Description
There is a scenario that may result in the dump phase missing some documents, meaning that the index would not include some of the documents. The scenario is as follows:
- The download process creates a checkpoint at time t0. This means that we need to download all documents that existed at time t0. Note that it's ok to download documents that were created or modified after t0, as the DocumentNodeStore.getNode(path, revision) will only consider the state as it was at the moment of the checkpoint, so at t0.
- At the start of the download, the range of modified values is between 10 and 90.
- The query downloading in descending order downloads the documents from 90 down-to 80.
- At this moment, the connection to mongo is lost and the descending download thread tries to reconnect.
- During this period, a document D with _modified=70 is updated.

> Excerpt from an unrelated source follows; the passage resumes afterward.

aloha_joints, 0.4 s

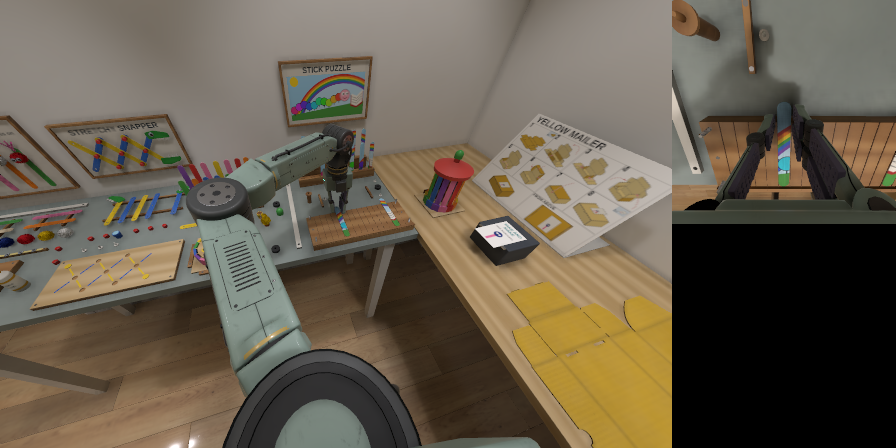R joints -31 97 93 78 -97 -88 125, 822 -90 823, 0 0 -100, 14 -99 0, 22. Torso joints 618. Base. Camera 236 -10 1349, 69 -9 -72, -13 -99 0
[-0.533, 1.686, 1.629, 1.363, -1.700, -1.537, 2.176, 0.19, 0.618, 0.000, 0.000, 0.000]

The update changes the _modified value to 93. Note that this document had not yet been downloaded by the descending download thread.

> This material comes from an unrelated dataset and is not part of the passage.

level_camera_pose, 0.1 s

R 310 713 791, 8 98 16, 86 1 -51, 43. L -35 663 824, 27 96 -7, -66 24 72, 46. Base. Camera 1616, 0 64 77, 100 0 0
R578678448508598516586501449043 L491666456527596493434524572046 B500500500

- The descending download thread resumes downloading from 80 down. But this creates a new cursor in Mongo after D was updated to have _modified=93. Therefore, D will not be downloaded, even though it existed at time T0 and should be included.
If the connection does not fail, Mongo uses a single cursor to traverse the repository so it will return a consistent view of the repository as it existed at the start of the download. But if the connection fails, the new query creates a new cursor, which sees the state as it is when the second cursor is created, which is no longer consistent with what was downloaded by the first query.

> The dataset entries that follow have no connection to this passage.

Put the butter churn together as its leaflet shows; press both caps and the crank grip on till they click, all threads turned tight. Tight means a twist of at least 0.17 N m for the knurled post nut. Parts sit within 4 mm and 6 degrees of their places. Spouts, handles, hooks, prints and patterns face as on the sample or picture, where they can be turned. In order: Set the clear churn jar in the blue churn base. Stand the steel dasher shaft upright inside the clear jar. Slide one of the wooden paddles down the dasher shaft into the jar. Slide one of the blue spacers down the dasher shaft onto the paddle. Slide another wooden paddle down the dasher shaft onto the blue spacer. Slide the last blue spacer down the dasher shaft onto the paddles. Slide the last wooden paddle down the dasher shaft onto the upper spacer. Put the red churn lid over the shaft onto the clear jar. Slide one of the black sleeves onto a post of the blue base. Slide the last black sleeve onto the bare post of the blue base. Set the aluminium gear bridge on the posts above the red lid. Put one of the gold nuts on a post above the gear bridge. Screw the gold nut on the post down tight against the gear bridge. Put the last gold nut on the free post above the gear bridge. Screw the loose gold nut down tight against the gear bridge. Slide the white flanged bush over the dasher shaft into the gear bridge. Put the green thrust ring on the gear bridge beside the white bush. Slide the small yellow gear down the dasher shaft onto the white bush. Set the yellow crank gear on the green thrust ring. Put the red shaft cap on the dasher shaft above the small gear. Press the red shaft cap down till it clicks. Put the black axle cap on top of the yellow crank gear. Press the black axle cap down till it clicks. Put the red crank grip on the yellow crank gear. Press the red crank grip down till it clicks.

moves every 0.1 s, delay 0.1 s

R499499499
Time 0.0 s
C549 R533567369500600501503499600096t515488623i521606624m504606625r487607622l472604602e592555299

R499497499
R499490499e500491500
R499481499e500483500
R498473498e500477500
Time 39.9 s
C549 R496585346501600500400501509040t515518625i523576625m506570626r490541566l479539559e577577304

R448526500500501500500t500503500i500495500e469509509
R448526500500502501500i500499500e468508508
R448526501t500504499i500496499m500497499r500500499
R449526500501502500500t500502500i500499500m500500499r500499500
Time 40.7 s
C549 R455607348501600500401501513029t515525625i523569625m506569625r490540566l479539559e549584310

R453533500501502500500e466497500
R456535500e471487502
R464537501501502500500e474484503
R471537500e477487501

Therefore, the following conditions are required for documents to be missed:
- parallel download is enabled. If downloading only in ascending order, this problem will not occur because the reconnections will download the documents with the highest _modified values, so all documents that were modified after the start of the download will be downloaded. This will likely result in duplicates, but the merge sort phase of the indexing job eliminates duplicates so it is not a problem.
- The descending download thread experiences connection failures.
- The instance is being actively updated during the download.